Zdarzenie miało miejsce w poniedziałek, 28 kwietnia, czoraj gliwicka policja przyjęła zgłoszenie o uszkodzeniu samochodu marki Renault Kadjar, zaparkowanego na osiedlu zamieszkiwanym przez właściciela auta i jego rodzinę. Mężczyzna, którego firma leasinguje pojazd, odkrył, że samochód został zniszczony – ktoś pomalował go farbą oraz prawdopodobnie przebił opony. Na miejsce zdarzenia pojechał patrol. Wniosek o ściganie sprawcy został wysłany we wtorek, 28 kwietnia, drogą mailową. Sprawę prowadzą policjanci z I Komisariatu Policji w Gliwicach.

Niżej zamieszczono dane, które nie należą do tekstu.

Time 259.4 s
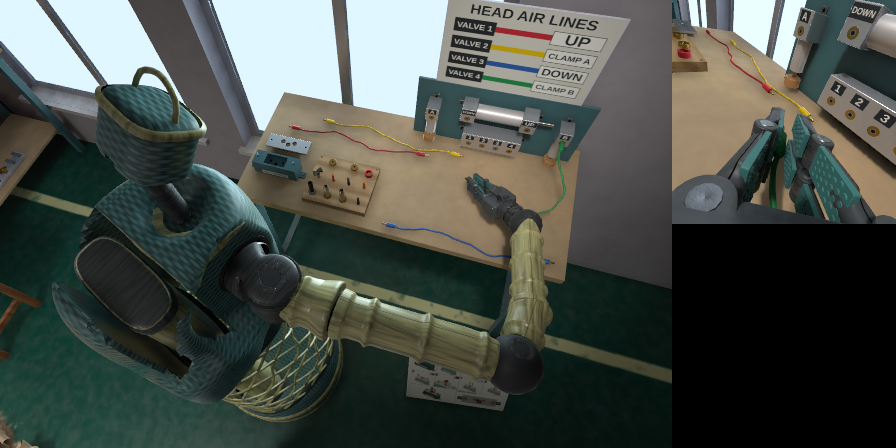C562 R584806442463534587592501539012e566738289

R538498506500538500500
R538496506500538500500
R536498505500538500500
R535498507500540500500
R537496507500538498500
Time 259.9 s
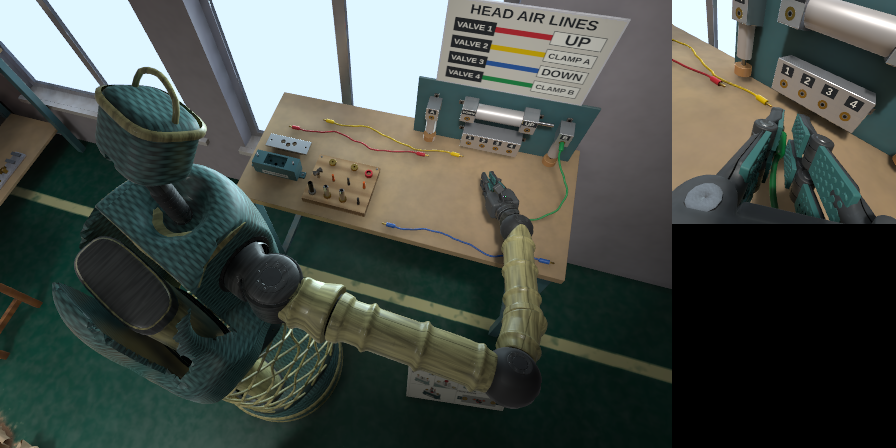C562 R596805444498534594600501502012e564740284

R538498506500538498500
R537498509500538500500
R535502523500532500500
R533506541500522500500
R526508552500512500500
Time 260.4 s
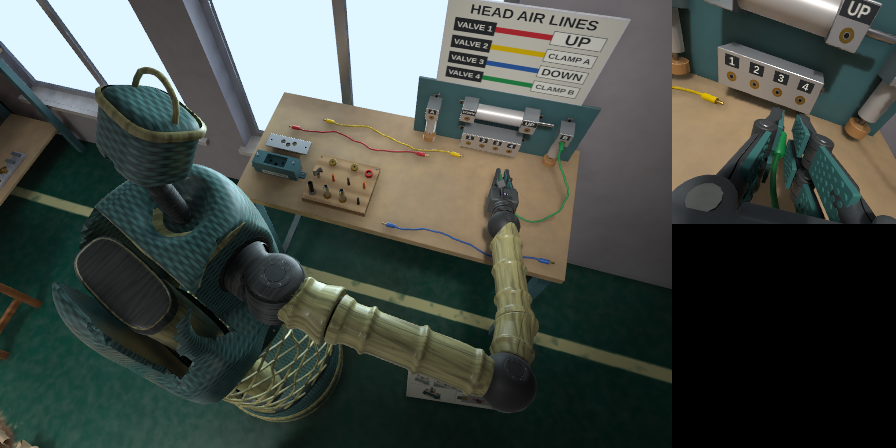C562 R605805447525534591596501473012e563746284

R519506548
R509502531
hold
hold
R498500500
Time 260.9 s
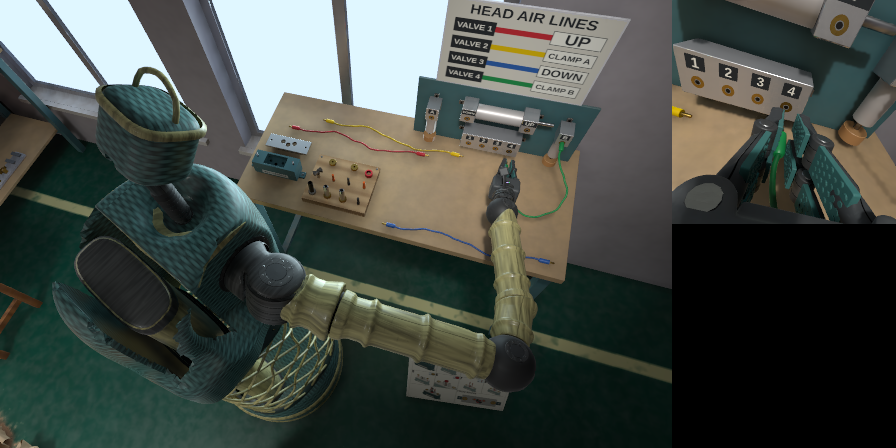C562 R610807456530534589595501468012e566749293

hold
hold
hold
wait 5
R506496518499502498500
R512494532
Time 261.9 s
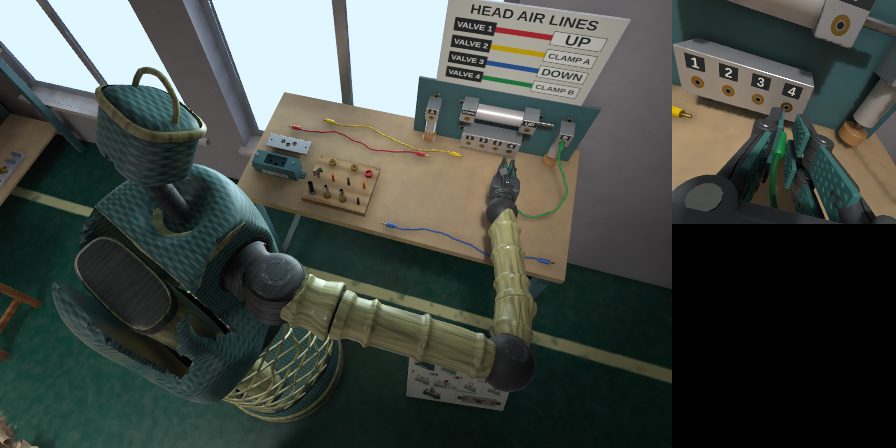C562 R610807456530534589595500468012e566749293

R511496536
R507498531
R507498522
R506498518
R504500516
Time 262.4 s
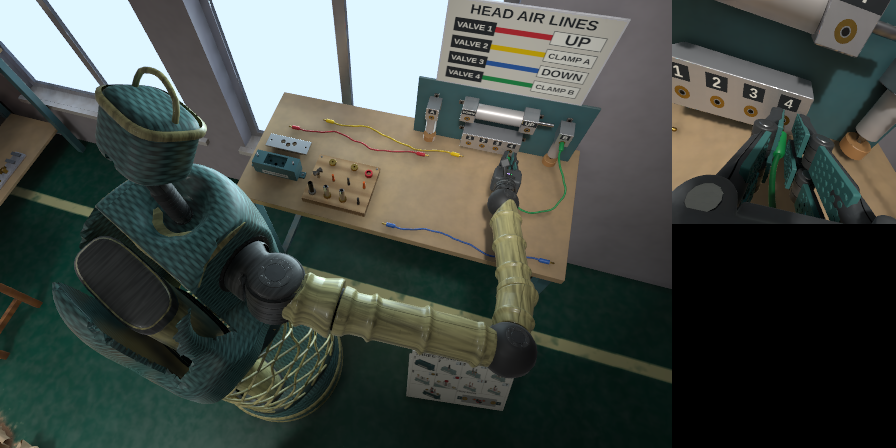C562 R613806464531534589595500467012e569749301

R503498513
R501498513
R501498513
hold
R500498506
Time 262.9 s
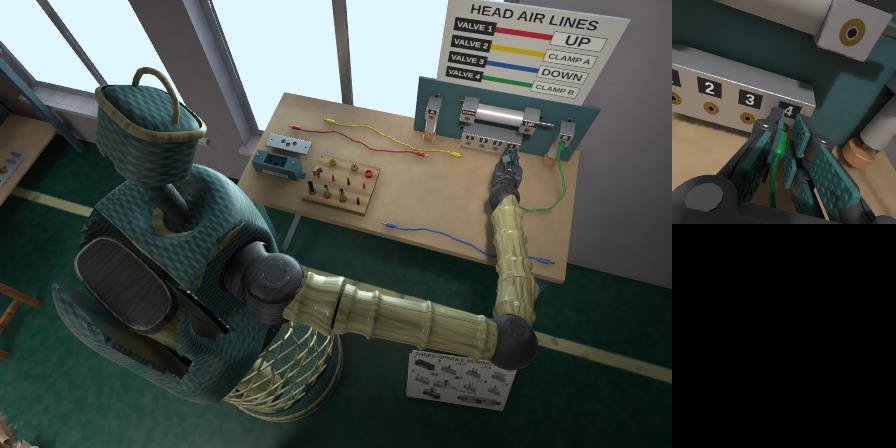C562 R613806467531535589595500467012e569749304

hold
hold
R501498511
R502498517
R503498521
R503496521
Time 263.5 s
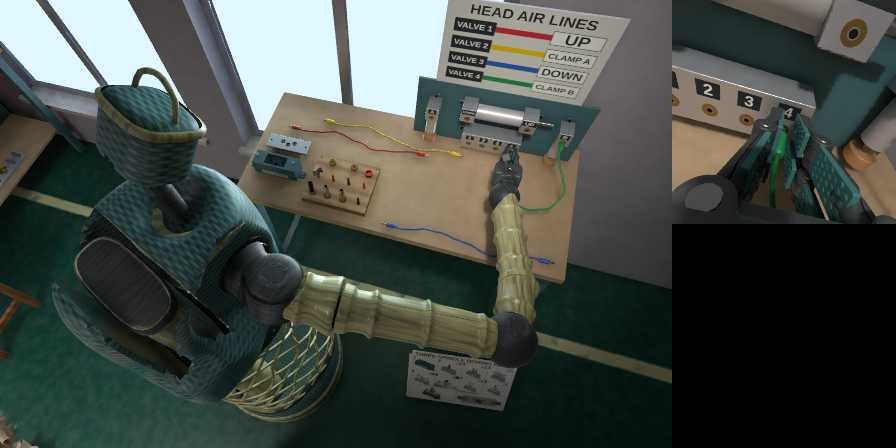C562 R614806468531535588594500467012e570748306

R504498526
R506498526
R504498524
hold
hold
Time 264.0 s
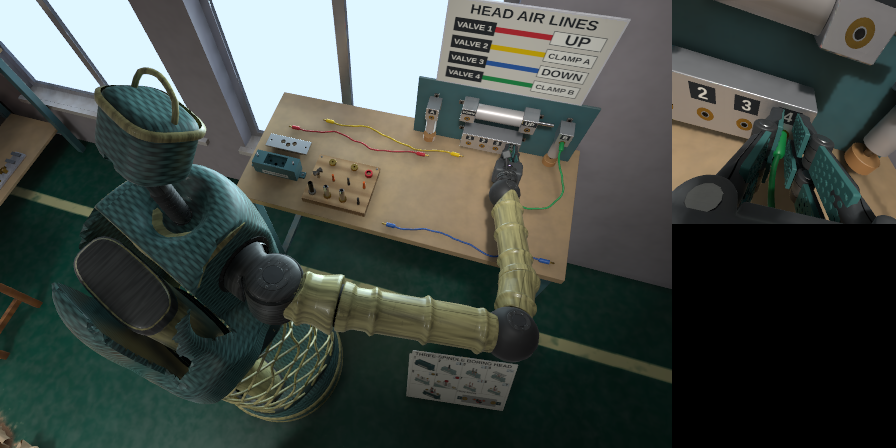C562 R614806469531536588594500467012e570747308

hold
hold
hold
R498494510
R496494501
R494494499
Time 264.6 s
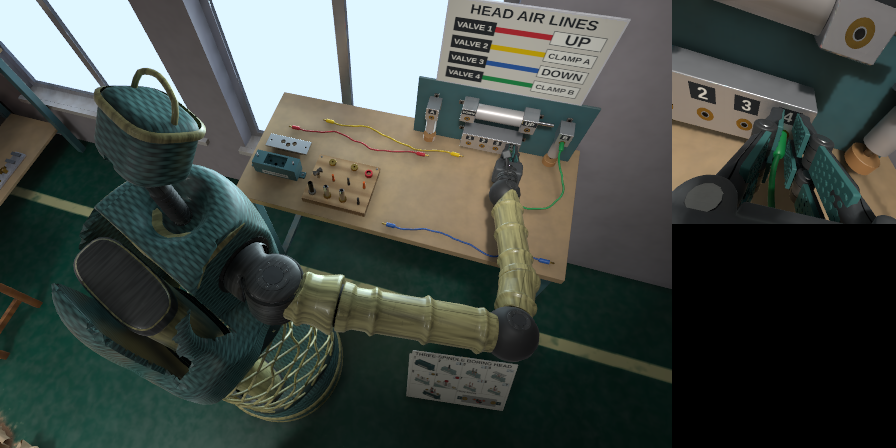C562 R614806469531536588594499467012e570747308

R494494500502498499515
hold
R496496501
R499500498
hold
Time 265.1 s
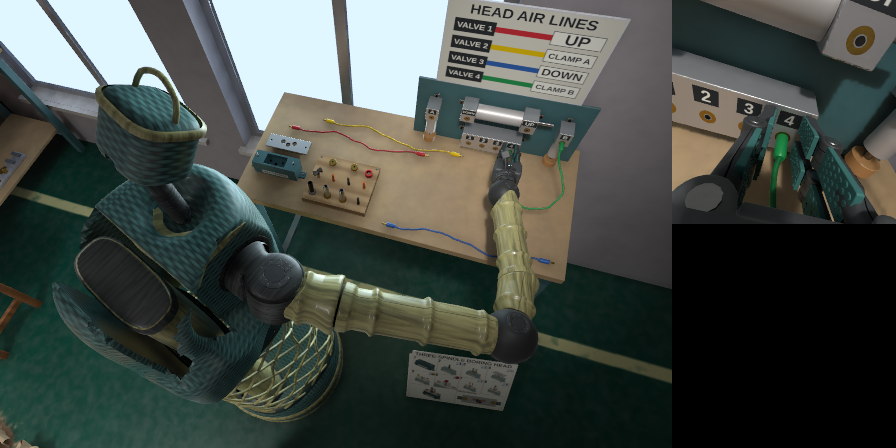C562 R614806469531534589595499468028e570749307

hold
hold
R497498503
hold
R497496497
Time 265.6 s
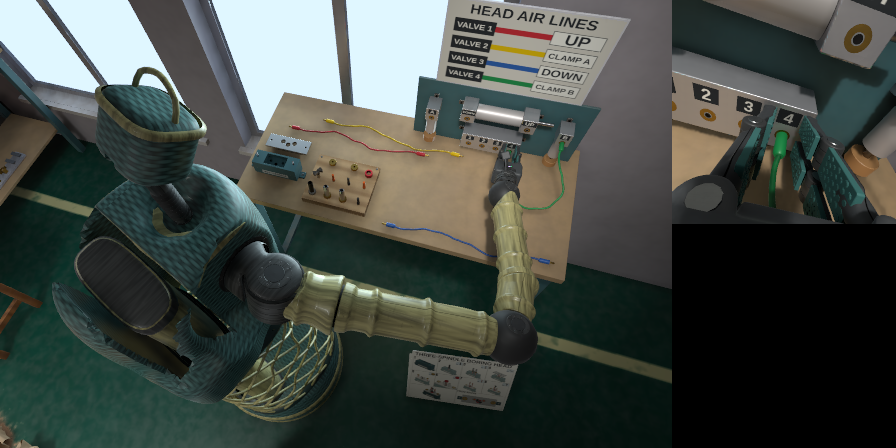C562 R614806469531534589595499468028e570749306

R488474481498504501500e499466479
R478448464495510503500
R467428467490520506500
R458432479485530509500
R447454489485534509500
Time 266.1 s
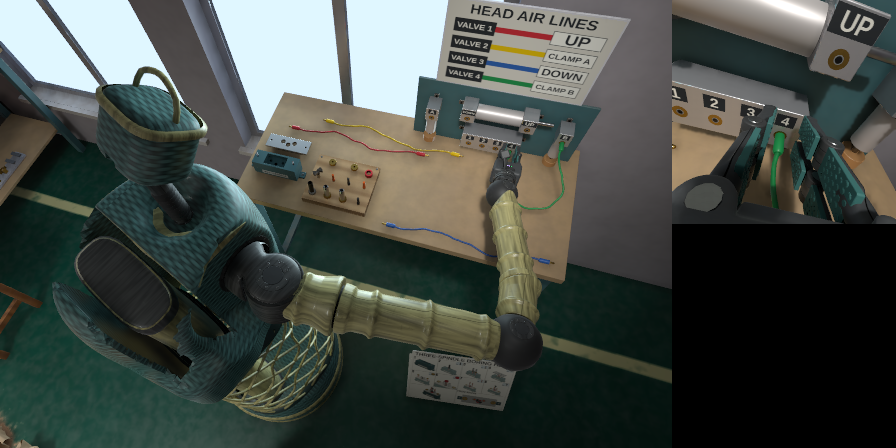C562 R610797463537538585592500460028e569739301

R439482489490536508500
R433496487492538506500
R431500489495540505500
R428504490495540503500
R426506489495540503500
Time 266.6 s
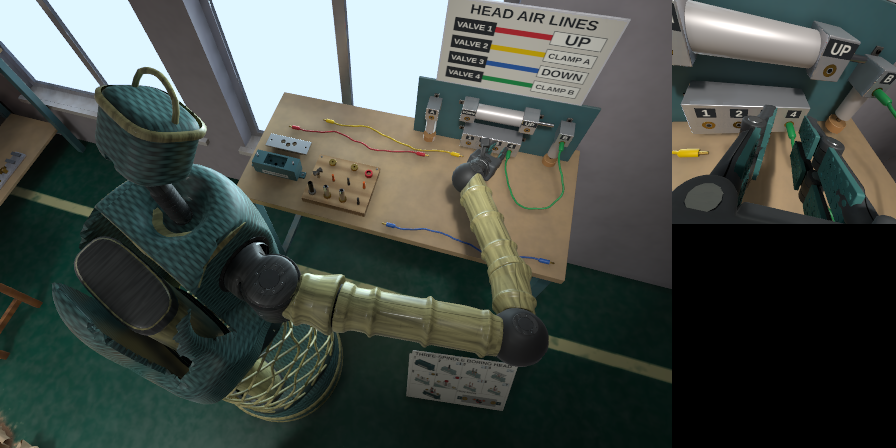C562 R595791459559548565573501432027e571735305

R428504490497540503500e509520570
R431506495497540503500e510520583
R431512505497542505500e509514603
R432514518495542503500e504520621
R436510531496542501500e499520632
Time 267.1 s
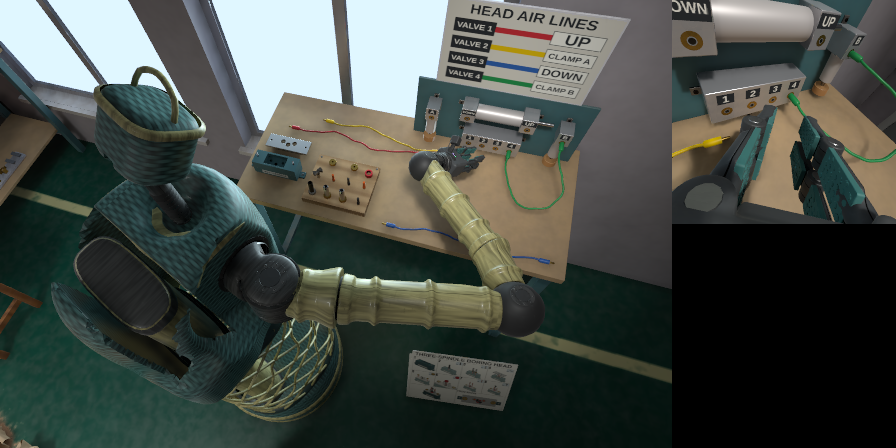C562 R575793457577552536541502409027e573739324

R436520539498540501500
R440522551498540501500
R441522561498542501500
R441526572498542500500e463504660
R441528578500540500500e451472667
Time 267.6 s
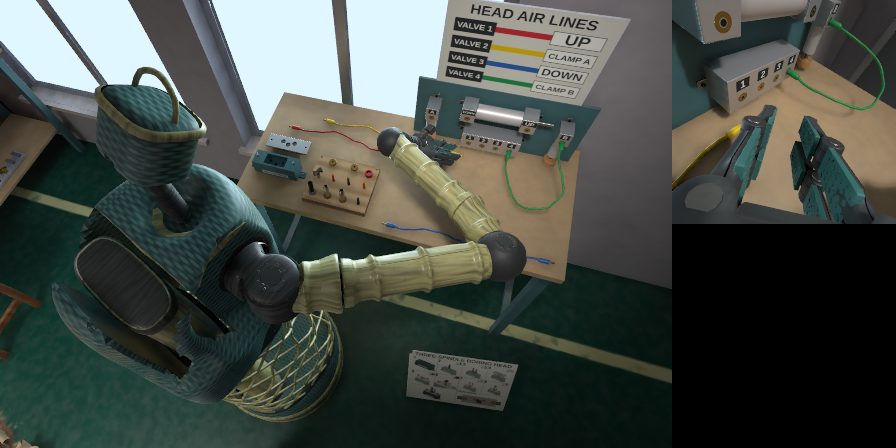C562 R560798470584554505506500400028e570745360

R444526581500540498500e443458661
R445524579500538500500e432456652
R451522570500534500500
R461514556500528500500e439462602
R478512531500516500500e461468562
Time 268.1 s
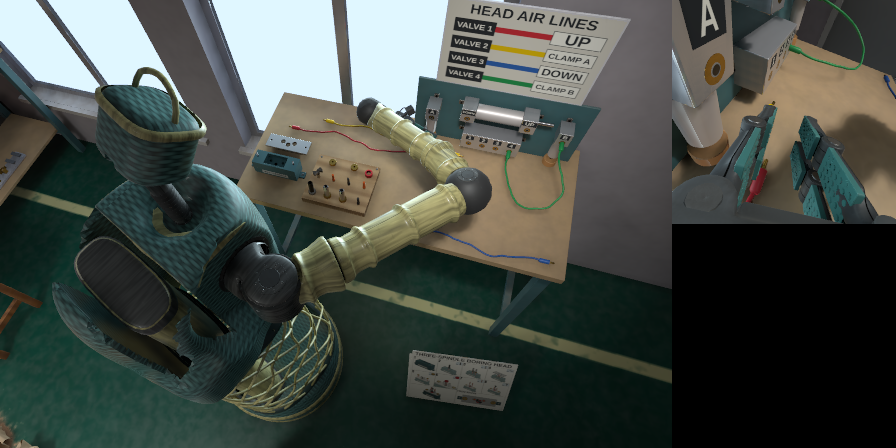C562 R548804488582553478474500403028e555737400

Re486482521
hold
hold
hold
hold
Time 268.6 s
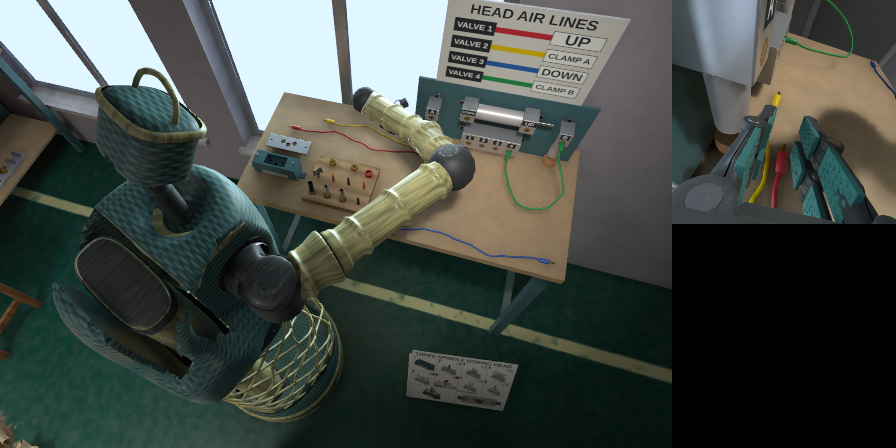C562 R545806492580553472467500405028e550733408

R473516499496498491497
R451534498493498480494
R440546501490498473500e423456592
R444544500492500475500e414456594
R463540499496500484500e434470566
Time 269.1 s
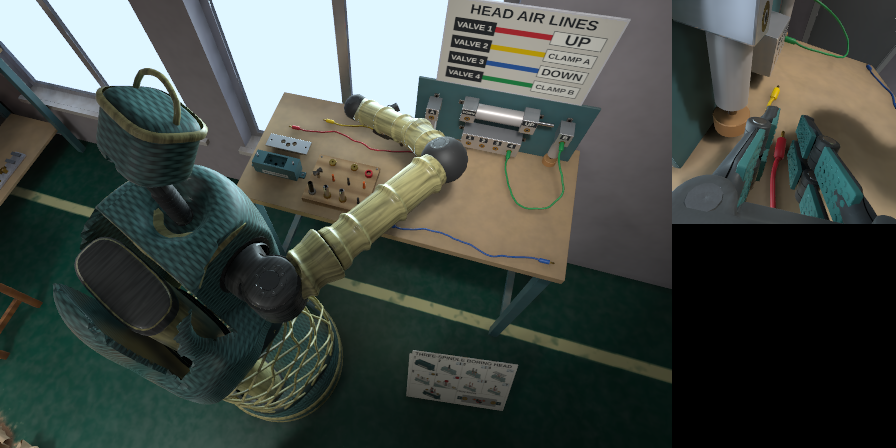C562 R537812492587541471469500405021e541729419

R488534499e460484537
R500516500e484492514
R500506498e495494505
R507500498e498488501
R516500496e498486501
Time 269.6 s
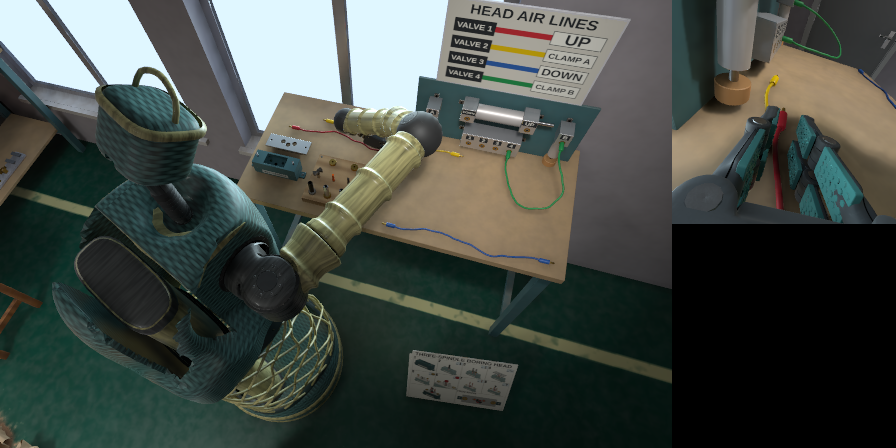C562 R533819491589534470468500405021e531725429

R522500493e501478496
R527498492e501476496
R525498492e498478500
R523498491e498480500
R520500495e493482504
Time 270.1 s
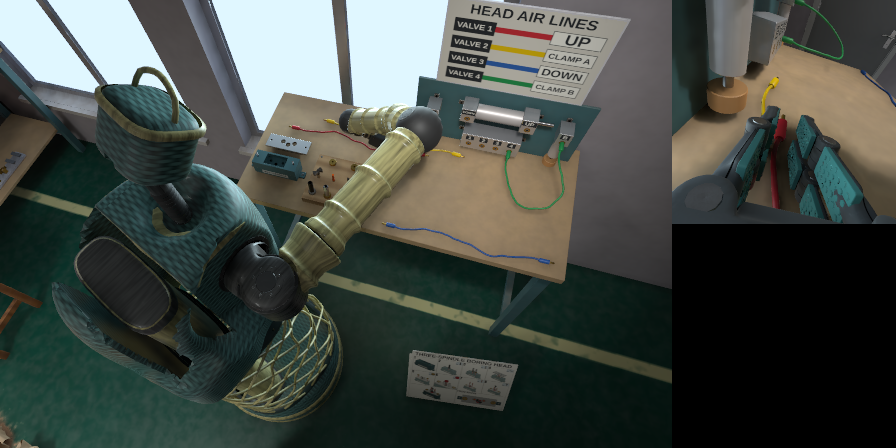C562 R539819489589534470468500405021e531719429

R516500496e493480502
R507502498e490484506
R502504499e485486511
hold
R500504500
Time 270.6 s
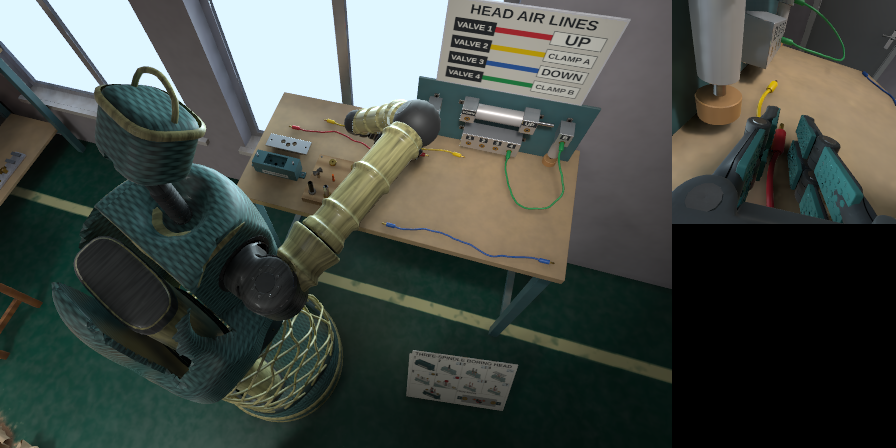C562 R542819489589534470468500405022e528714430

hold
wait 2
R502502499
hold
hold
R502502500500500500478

Oględziny wykażą, czy ciecz, którą pomalowano białe auto, trwale uszkodziła jego powłokę. Ustalone zostanie również, czy doszło do strat materialnych w ogumieniu (wstępne oględziny nie wykazały przecięcia powłoki opon). Leasingowany pojazd został już odstawiony do serwisu. Wobec pojawiających się spekulacji i opinii o powodzie zajścia gliwicka policja podkreśla, że na tę chwilę jest zdecydowanie za wcześnie, by podawać jakąkolwiek z możliwych hipotez co do motywów działania sprawcy. W tej sytuacji działanie sprawcy wyczerpuje znamiona czynu określonego jako zniszczenie mienia. Jakie były dokładne okoliczności zdarzenia, wykaże postępowanie. Niewykluczone, że kwalifikacja prawna czynu może się zmienić, jeśli w toku postępowania wyjdą na jaw potwierdzone fakty, iż zachowanie sprawcy było motywowane nienawiścią.
Policja zwraca się z prośbą o pomoc do osób, które mogły coś widzieć lub mają podejrzenia, kto dopuścił się opisanego czynu. Informacje można przekazywać też anonimowo za pośrednictwem policyjnej strony internetowej.